Love :how to get over one sided love

How To Move On From One-Sided Love

About 2 years back I was a person who was suffering for one sided love. All I wanted was that guy and tried my best to get him but due to some misunderstandings everything went wrong. There is always a time in everyone’s life in which he or she has to suffer from one sided love.

As human beings, we all have the ability to recover, renew our spirits, and help ourselves get out of this miserable situation.  Learning how to get over an ex and move on can help you feel stronger, more independent, and ready to meet someone who will offer you mutual happiness. So here are some of the tips which could help in getting move on.

1. Recognize what’s going on.

Recognize what’s going on.

 

  • Are you always the one to say “I love you” first?
  • Do you generally have to be the one to suggest that the two of you spend time together?
  • Are you usually the one doing sweet things for your significant other, while she rarely seems to think of you?

2. Acknowledge the problems.

 Acknowledge the problems. 

Many people lie to themselves during or after an unhealthy relationship. They try to convince themselves that things were generally good, that the person did actually care for them, and they may wonder whether it was a mistake to end the relationship. However, there absolutely is a reason you ended the relationship. And even if some parts of that relationship were comforting or pleasant, that does not justify or excuse the bad times.

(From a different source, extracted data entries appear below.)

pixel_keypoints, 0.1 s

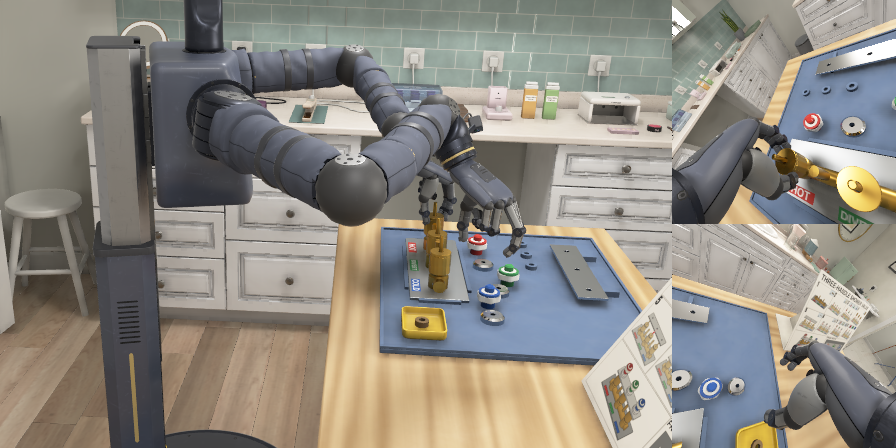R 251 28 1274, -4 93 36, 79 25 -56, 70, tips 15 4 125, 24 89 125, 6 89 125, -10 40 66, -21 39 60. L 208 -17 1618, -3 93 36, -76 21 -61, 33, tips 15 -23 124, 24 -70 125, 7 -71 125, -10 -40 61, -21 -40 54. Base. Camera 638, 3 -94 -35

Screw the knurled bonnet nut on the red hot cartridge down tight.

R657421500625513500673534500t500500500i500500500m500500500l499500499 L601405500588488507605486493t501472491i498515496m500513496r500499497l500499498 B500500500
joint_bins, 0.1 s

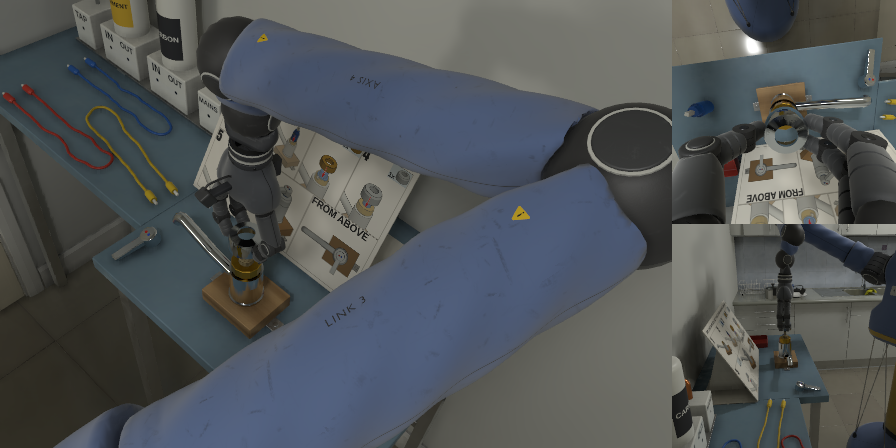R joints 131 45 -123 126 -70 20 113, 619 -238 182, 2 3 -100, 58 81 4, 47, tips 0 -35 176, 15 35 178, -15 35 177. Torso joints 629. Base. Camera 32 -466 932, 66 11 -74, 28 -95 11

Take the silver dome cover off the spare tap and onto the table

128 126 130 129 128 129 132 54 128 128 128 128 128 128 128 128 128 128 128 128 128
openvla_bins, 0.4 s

  • Any time you find yourself questioning whether it was right to end the relationship, think back to the things that made you so unhappy. Deep down you will probably recognize that you could not realistically live with those unpleasant qualities, such as a lack of emotion or support.

 

3.  It’s ok to be upset while in love.

Allow yourself to be upset.

 It’s okay to feel distressed after ending a relationship, especially one in which you were not cared for or respected. You may be feeling sad and lonely, or you may be feeling stronger emotions like worthlessness or self-doubt. It’s perfectly okay to feel these things after ending a relationship, and it’s healthy to mourn the loss of the relationship, but it’s important that you don’t believe any the self-doubting thoughts you might be experiencing.

4.Remember hurt is temporary in love.

 Remember that the hurt is temporary. 

When any relationship ends, it’s easy to feel as though we’ll mourn forever. But the reality is that simply isn’t true. The way you feel during a relationship’s termination is temporary, and the self-doubt you may experience is completely unfounded.

  • Any feelings of doubt or negativity stem from insecurity, sadness, and fear. They do not stem from your actual experiences, and they are not an accurate reflection of who you are or what you deserve.

6. Focus on today.

                                          Focus on today.

 

You aren’t going to move past the hurt feelings overnight, and you’re not going to find the perfect relationship overnight. All you can do is take one day at a time. Focus on feeling better today, and little by little you will. Don’t worry about moving on or finding a new relationship until you’ve adequately gotten through the hard times and the hurt.

Do little things for yourself each day to feel good about yourself and confident in your worth.

Don’t try to rush any part of the process. All you can do is work on yourself today and trust that you’ll be ready for the next relationship when the time comes.

7. Don’t lose hope.

                                                            Don't lose hope.

 When a relationship has ended, you may still hope that you’ll be able to fix things – that the person you cared about will realize his or her errors, and work on learning to love and respect you. Eventually, you’ll realize that that person will not change. But when that happens, it’s important not to lose hope altogether. You simply need to convert that hope into hope for the future. You’ll realize that you want to move on, and at some point you’ll hope you can live a happier and more fulfilling life now that that person is out of your life.

8. Look forward 

 Look forward to the future. love 1

Though it may be difficult to see in the moment, you’re ultimately setting yourself up for greater happiness and fulfillment in future relationships by ending an unhealthy one. You recognized that the previous relationship was unhealthy and unfulfilling, and you made the right decision to get out of it. Once you move on from the hurt, you’ll feel happier, more vibrant, and you’ll open yourself to the better relationship that you deserve.

9. You deserve happiness.

                                                           love happy
 If you’re recovering from a relationship in which you were not loved or respected, you may have internalized a lot of the suffering that stemmed from that relationship. Perhaps you might even doubt the fact that you deserve to be happy. But the truth is you do deserve to be happy – everyone does. And you also deserve someone who will make you feel good about yourself.